The MCBSP library uses a barrier based on a spinlock mechanism by default. This barrier gives better performance, leading to a low value for l. Alternatively, a more energy-efficient barrier based on a mutex can be used, which is similar to the barrier that is implemented in the C++ backend for Bulk. With this choice, the latency of MCBSP and Bulk are comparable. MCBSP is able to obtain a better value for g. We plan to include a spinlock barrier in a future release of Bulk, and to improve the communication performance further.

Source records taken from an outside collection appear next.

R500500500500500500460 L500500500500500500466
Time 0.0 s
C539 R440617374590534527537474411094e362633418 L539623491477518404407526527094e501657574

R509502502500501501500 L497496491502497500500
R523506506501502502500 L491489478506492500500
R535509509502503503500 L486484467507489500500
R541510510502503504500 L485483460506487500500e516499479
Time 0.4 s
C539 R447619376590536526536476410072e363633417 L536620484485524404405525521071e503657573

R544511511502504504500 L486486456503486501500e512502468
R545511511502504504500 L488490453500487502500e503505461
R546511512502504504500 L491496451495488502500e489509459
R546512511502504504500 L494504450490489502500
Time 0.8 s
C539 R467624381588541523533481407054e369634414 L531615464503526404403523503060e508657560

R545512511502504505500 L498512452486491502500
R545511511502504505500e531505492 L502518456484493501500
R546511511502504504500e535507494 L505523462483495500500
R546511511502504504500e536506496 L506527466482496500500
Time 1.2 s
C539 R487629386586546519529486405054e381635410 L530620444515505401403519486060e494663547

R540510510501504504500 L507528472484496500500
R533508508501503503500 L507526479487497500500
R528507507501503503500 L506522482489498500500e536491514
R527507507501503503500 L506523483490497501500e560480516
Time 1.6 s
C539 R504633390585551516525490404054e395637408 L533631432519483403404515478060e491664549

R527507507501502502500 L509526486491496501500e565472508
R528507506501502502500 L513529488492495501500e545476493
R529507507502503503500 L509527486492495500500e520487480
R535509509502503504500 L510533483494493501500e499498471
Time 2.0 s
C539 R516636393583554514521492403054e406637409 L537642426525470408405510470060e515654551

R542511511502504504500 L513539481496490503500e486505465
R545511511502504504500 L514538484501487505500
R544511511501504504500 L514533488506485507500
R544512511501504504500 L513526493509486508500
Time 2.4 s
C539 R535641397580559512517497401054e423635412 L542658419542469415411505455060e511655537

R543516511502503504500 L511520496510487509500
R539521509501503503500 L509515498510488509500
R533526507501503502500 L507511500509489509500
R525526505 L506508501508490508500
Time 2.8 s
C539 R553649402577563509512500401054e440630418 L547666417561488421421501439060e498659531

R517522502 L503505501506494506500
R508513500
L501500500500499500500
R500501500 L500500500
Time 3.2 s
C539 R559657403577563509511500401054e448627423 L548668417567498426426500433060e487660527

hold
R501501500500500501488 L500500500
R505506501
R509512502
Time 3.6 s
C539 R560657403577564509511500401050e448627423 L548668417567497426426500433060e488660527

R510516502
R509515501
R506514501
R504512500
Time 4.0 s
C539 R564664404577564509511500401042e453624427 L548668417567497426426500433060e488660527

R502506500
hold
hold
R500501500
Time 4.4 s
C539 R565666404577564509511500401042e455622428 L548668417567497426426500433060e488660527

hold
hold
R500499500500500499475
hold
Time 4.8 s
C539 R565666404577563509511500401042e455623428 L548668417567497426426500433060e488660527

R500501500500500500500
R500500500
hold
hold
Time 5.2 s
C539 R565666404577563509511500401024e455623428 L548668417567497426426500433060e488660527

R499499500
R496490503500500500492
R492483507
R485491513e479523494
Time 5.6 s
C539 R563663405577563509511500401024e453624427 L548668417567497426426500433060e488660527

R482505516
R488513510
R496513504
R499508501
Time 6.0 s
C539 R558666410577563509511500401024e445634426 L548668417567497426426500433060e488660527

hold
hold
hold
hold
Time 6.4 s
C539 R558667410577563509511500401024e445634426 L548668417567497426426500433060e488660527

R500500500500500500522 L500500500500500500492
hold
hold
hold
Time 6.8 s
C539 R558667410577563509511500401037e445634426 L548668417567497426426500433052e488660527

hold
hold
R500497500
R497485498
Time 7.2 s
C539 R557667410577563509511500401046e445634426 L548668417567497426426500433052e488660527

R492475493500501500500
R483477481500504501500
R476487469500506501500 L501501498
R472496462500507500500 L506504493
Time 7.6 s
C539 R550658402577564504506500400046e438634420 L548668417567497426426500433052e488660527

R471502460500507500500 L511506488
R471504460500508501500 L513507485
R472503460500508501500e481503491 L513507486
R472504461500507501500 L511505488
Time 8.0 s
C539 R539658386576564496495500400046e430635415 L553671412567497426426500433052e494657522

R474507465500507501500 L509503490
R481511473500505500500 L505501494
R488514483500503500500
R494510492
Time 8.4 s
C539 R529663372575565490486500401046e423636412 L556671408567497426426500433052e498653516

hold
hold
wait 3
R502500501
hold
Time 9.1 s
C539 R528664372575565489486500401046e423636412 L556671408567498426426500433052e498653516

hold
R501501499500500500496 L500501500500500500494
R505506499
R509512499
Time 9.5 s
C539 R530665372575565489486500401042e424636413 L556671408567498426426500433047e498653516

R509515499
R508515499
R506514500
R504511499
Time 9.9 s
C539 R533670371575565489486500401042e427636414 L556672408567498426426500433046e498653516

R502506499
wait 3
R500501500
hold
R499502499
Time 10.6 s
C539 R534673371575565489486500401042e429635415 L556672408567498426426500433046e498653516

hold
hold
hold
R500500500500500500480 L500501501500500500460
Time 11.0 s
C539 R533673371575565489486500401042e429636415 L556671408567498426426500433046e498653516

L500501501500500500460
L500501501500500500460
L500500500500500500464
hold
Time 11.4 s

Table 5. The BSP parameters for MCBSP and the C++ thread backend for Bulk.

5 Conclusion

We present Bulk, a modern BSP interface and library implementation with many desirable features such as memory safety, support for generic implementations of algorithms, portability, and encapsulated state, and show that it allows for clear and concise implementations of BSP algorithms. Furthermore, we show the scalability of two important applications implemented in Bulk by providing experimental results. Even though both algorithms have \(\mathcal {O}(n \log n)\) complexity, and nearly all input data have to be communicated during the algorithm, we still are able to obtain good speedups with our straightforward implementations. The performance of Bulk is close to that of a state-of-the-art BSPlib implementation, except for the mutex-based barrier.